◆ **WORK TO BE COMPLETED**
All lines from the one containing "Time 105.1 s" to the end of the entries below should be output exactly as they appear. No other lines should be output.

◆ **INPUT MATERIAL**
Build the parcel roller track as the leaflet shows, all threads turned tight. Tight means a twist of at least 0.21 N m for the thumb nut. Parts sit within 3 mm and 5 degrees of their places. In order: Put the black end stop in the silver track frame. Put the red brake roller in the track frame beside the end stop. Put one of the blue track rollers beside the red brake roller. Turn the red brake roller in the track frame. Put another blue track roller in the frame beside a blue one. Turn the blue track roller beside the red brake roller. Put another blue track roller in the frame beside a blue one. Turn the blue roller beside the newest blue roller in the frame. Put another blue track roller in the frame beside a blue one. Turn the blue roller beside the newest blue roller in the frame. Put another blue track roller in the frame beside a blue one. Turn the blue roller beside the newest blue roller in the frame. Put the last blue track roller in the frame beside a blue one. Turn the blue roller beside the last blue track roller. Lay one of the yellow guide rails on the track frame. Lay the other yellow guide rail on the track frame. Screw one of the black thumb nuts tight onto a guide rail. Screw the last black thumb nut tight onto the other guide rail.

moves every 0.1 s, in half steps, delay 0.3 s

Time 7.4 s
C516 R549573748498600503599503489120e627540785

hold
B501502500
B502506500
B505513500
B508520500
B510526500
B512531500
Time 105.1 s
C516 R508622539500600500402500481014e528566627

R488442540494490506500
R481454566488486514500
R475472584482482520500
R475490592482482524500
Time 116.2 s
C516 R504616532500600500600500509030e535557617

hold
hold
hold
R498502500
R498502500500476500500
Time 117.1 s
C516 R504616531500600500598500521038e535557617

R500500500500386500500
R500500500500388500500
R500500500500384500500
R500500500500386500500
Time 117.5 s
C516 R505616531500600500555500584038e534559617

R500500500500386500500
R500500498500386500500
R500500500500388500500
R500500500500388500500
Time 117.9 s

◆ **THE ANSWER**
Time 105.1 s
C516 R508622539500600500402500481014e528566627

R488442540494490506500
R481454566488486514500
R475472584482482520500
R475490592482482524500
Time 116.2 s
C516 R504616532500600500600500509030e535557617

hold
hold
hold
R498502500
R498502500500476500500
Time 117.1 s
C516 R504616531500600500598500521038e535557617

R500500500500386500500
R500500500500388500500
R500500500500384500500
R500500500500386500500
Time 117.5 s
C516 R505616531500600500555500584038e534559617

R500500500500386500500
R500500498500386500500
R500500500500388500500
R500500500500388500500
Time 117.9 s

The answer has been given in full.